- Born: April 24, 1925 St. Louis, Missouri, U.S.
- Died: April 5, 2006 (aged 80) Tempe, Arizona, U.S.
- Education: Washington University in St. Louis (BA) Yale University (MFA)
- Occupation: Actress
- Years active: 1951–1983

= Martine Bartlett =

American actress (1925–2006)

Martine Bartlett (April 24, 1925 – April 5, 2006) was an American actress. A life member of The Actors Studio, Bartlett is best-remembered, albeit not by name, for her chilling performance as Hattie Dorsett, the seriously disturbed, abusive mother of Sally Field's title character in Sybil.

==Career==
She was active onstage with the former St. Louis Community Playhouse, Rooftop Players and the old Empress Theater. She received her master's degree at the Graduate Drama School at Yale. Her debut on Broadway was as a townsperson in The Devil's Disciple (1950). She was part of the ensemble cast in Saint Joan (1951), starring Uta Hagen.

Her first television appearance was in an episode of Robert Montgomery Presents titled "The Man Who Vanished" (1956). Her other appearances include episodes on The Twilight Zone, The Fugitive, Dr. Kildare, The Virginian, Kojak, Cannon, Mission: Impossible, and Quincy, M.E. She was nominated for an Emmy Award for Outstanding Performance in a Supporting Role by an Actress for her performance in an episode of the series Arrest and Trial ("Journey Into Darkness", 1963).

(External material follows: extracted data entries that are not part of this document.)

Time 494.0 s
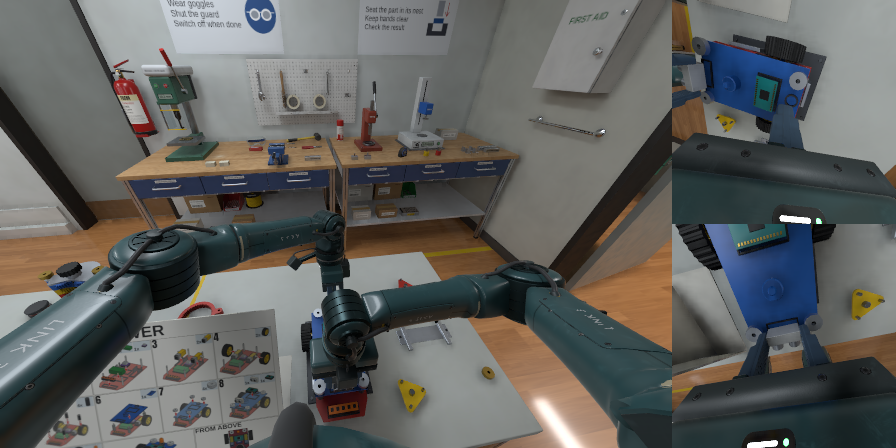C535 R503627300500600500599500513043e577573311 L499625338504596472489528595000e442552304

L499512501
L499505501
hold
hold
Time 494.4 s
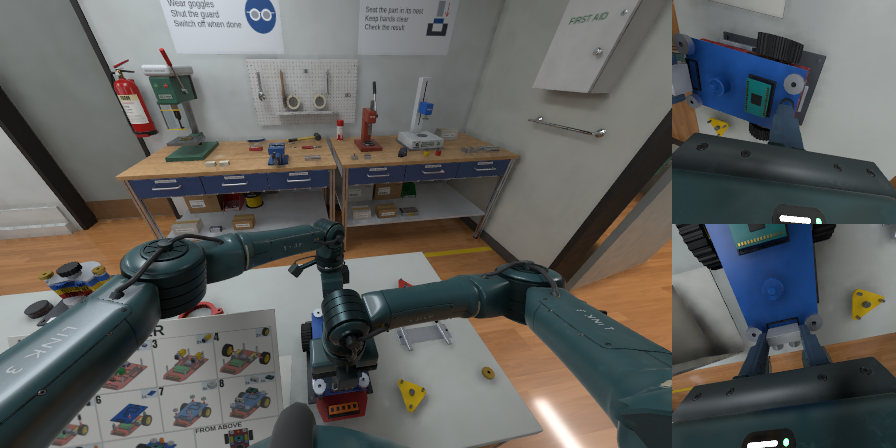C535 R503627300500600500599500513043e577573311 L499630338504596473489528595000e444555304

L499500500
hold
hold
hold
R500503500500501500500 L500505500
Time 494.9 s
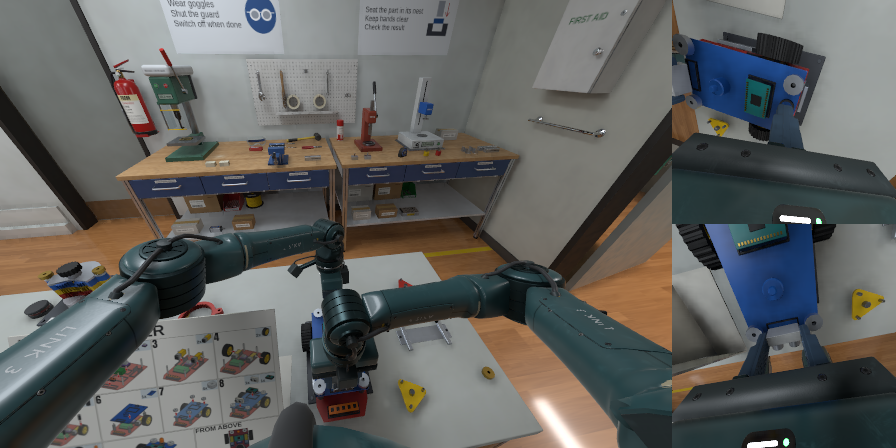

She returned to Broadway in 1957 and played the role as Loreena Lovejoy in Carson McCullers' The Square Root of Wonderful (starring Anne Baxter). Bartlett appeared as the kindly Aunt Nonnie in the original Broadway production of Tennessee Williams' Sweet Bird of Youth (1959).

Her motion picture debut was as the English teacher Miss Metcalf in Splendor in the Grass (1961), starring Natalie Wood and Warren Beatty. Other films in which she appeared include The Prize (1963) and Lord Love a Duck (1966). She played Alma Mulloy, the first victim of Rod Steiger's serial killer in No Way to Treat a Lady (1968). She played the delusional prostitute Sadie in Fuzz (1972); played Raquel Welch's mother (and Jodie Foster's grandmother) in Kansas City Bomber (1972); and appeared in Aloha, Bobby and Rose (1975).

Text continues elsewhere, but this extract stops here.